陆家家族是帝国最富有的十六个家族之最,其名下众多公司之一路生制药在这十年里给陆家带来了不少财富。
    美斯康定作为强效中枢性镇痛药,经路生制药推出后,因疗效喜人,进入市场后很快得到了大众的认可,路生制药也因此名声大涨。
    帝国药物总专利期限不超过14年,从申请日起算,还有不到两年,美斯康定的专利保护期就到头了,那时候,一定会有大量其他企业的美斯康定涌入市场,给路生制药造成极大的经济损失。
    而那在之前,研发出一款代替美斯康定,甚至强于美斯康定的药品无疑是不二之计,这是六年前陆氏家族在开家族会议时一致同仁的想法。
    药物研究所的重点实验室中,身高体长的男人穿着防护服靠在工作台前,透过护目镜,男人的睫毛微垂,注视着电脑上的实验报告。
    齐瑾州同样穿着防护服,坐在电脑前一点一点给男人解释实验报告的细节。
    两人身后的工作台上,布满了化学器具和各种高科技设备,两三款待定的药品摆在齐瑾州手边。
    他给陆聿森大致讲完后,陆聿森拿起其中一款说道:“你说,既然都是镇痛药,相比于重新研究一款新药,为什么不在旧药上做改动呢。”
    齐瑾州扫了他一眼,盯着电脑屏幕不知想到了什么,忽然拍手兴奋起来:“我的上帝,我他妈知道该怎么办了!”
    “或许我们可以把独家的缓释专利  Contin  部分保留,再将硫酸化吗啡换成羟考酮试试看,羟考酮不仅合成技术简单,成本低廉,而且吸收迅速见效快。”
    陆聿森挑了挑眉看他:“那后面的实验你看着办吧,有什么需要再说。”
    齐瑾州想到,羟考酮是蒂巴因衍生物,而蒂巴因又是鸦片的一种次要成分,如果实验一切顺利,药品成功上市,那么对于鸦片的需求将是一个不小的数目。
    在帝国的七个州中,仅仅有两个州通过了医用大麻合法化提案,他们所待的库里斯州,因为这一届的州长,提案并没有通过。
    陆聿森看出了他的思虑,淡然道:“你放心,这次上任的新州长,将会全力支持医用大麻合法化。
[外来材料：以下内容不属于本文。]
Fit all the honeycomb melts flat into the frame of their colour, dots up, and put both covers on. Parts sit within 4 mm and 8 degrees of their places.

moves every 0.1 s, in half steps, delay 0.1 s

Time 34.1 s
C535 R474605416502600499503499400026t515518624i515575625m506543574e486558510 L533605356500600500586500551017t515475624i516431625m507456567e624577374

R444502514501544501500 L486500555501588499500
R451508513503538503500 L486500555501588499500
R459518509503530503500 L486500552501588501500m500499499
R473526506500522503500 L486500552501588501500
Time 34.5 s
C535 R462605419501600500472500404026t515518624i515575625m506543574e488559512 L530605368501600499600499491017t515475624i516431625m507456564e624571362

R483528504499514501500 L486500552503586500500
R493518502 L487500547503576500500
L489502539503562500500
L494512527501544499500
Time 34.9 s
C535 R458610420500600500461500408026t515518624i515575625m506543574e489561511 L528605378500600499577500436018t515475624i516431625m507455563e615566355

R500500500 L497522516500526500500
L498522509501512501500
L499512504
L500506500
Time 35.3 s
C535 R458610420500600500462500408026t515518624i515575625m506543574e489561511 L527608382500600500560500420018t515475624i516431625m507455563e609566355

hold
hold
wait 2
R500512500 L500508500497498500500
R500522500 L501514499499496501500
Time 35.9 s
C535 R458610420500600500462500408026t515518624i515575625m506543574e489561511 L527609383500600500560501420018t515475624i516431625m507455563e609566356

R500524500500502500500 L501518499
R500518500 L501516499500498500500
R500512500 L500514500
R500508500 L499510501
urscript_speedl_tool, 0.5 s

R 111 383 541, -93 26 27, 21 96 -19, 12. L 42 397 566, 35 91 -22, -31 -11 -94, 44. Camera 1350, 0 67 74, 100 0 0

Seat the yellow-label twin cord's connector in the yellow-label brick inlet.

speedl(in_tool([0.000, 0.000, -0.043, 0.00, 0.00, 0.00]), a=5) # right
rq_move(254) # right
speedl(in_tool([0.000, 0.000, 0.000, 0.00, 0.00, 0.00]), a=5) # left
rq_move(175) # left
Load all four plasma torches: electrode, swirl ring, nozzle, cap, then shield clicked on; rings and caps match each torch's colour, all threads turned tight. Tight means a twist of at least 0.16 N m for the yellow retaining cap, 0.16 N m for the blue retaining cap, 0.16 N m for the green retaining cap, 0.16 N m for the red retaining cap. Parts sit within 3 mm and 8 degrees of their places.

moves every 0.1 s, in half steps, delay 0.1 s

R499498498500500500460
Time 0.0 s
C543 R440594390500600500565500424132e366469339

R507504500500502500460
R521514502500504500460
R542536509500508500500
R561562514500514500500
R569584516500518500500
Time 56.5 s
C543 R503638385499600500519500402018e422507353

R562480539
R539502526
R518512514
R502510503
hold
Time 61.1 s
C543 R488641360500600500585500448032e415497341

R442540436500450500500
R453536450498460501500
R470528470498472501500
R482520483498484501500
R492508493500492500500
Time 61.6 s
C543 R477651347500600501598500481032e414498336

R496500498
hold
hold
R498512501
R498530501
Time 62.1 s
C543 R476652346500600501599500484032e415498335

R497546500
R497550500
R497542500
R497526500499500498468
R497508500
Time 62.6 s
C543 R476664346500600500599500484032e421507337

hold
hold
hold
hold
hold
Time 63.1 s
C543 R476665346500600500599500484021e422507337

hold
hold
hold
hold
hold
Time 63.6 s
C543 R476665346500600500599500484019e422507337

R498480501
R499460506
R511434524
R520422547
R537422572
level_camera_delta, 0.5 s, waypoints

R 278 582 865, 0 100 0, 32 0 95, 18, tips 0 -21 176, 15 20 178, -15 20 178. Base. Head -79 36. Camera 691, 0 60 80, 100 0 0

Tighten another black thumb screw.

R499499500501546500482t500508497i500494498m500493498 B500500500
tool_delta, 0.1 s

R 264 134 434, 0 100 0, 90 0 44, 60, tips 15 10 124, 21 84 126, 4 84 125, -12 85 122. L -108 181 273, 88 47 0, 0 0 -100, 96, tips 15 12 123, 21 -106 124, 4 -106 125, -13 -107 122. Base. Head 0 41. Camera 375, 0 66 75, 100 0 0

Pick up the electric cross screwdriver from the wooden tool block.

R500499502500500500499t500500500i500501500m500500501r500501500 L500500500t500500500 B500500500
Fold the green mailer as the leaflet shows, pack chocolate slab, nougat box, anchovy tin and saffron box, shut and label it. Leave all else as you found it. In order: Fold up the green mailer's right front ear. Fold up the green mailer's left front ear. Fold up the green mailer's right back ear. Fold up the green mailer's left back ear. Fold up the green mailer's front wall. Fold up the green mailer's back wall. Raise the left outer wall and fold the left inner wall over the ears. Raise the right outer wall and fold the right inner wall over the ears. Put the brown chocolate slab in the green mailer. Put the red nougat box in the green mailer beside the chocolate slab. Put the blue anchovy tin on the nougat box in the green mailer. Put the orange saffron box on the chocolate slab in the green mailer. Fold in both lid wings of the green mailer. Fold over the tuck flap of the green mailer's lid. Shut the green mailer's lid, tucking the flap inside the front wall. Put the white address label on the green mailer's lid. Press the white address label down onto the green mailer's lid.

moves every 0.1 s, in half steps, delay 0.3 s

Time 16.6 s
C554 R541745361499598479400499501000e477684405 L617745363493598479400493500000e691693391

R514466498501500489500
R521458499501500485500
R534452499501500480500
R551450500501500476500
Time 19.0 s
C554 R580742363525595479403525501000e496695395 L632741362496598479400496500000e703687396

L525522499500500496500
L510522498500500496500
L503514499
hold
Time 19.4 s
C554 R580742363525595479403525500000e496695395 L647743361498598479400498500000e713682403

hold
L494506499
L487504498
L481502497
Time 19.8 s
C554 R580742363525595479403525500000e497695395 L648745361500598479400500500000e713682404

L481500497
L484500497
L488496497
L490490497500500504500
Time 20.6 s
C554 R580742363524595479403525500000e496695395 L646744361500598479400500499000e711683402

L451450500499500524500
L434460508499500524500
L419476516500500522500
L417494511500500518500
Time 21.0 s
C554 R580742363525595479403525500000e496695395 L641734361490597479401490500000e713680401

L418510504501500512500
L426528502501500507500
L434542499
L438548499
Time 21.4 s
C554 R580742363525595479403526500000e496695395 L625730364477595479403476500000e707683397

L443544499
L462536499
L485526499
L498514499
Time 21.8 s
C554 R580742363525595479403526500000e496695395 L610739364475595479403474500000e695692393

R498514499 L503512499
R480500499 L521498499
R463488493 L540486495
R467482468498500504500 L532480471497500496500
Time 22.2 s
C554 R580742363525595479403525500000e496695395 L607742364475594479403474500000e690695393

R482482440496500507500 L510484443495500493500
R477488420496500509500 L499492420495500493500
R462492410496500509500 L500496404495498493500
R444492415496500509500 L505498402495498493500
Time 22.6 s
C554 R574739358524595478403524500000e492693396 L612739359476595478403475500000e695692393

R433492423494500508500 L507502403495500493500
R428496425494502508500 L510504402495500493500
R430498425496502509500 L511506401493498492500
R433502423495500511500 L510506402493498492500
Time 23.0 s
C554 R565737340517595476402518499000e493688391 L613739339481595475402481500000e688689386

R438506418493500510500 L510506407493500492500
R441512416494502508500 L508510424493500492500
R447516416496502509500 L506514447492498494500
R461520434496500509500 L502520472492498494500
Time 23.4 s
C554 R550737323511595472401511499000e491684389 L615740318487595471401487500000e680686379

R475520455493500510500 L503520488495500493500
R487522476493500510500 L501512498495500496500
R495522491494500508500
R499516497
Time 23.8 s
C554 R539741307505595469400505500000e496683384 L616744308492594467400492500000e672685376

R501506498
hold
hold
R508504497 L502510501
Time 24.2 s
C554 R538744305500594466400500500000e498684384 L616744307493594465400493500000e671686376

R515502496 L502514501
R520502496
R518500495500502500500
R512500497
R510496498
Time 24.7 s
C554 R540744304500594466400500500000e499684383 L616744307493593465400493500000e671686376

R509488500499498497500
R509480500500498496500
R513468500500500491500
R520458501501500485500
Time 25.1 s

”
    齐瑾州了然的笑了笑,两人接着话题又聊了几十分钟,陆聿森才离开。
    *
    两天后。
    结束会议时已将近中午,闻璋走在男人身后去往停车场。
    陆聿森抬手看了看腕表,问道:“今天下午什么安排。”
    “下午有一个慈善酒宴。”闻璋道。
    陆家是世界艺术慈善的重要推手,不仅帝国多家重量级博物馆都刻有陆家的姓氏,维多利亚博物馆馆长更是声称“为得到陆家的支持而自豪”。
    傍晚七点半,太阳早已落山,会馆外的点灯人把走过三百年历史的老路灯点亮,昏黄的灯光一片一片洒下,直至整条道路通明。
    今天下午的酒宴还不算糟心,加上这两天的工作比较顺利,他心情一好便喝得有点多。
    闻璋帮他关上后车门后,坐到驾驶位发动车子问道:“老大,今晚回哪。”
    陆聿森松了松领带,顶着微红的俊脸看向一旁的路灯,“废话,当然是回柏林公馆。”
    “是。”
    车子缓缓驶出去,喷池边的大草坪上,一对孩童正在玩耍,看起来男孩是哥哥,女孩是妹妹。
    “哥哥哥哥,快过来,这里有一只蝴蝶!好漂亮!”稚嫩的童声顺着晚风吹到男人耳旁,他觉得有点聒噪,又莫名想起了两天前被他扔在西林别墅的女孩。
    “她怎么样。”陆聿森抽出一只雪茄点上,昏暗的车厢里,看不太清他的表情。
    “谁?”闻璋还没等到男人回应,便迅速反应过来了,立马接上:“噢,爱玛说,董小姐不愿意去抓虫子,这两天就静静待在屋内,也没吵着要什么。”
    陆聿森拿走雪茄呼出烟圈,垂睨想了想,“今晚回西林吧。”
    闻璋不动声色抬眼,透过后视镜看向自己的老板,正好对上了男人的眼睛,他急忙收回视线。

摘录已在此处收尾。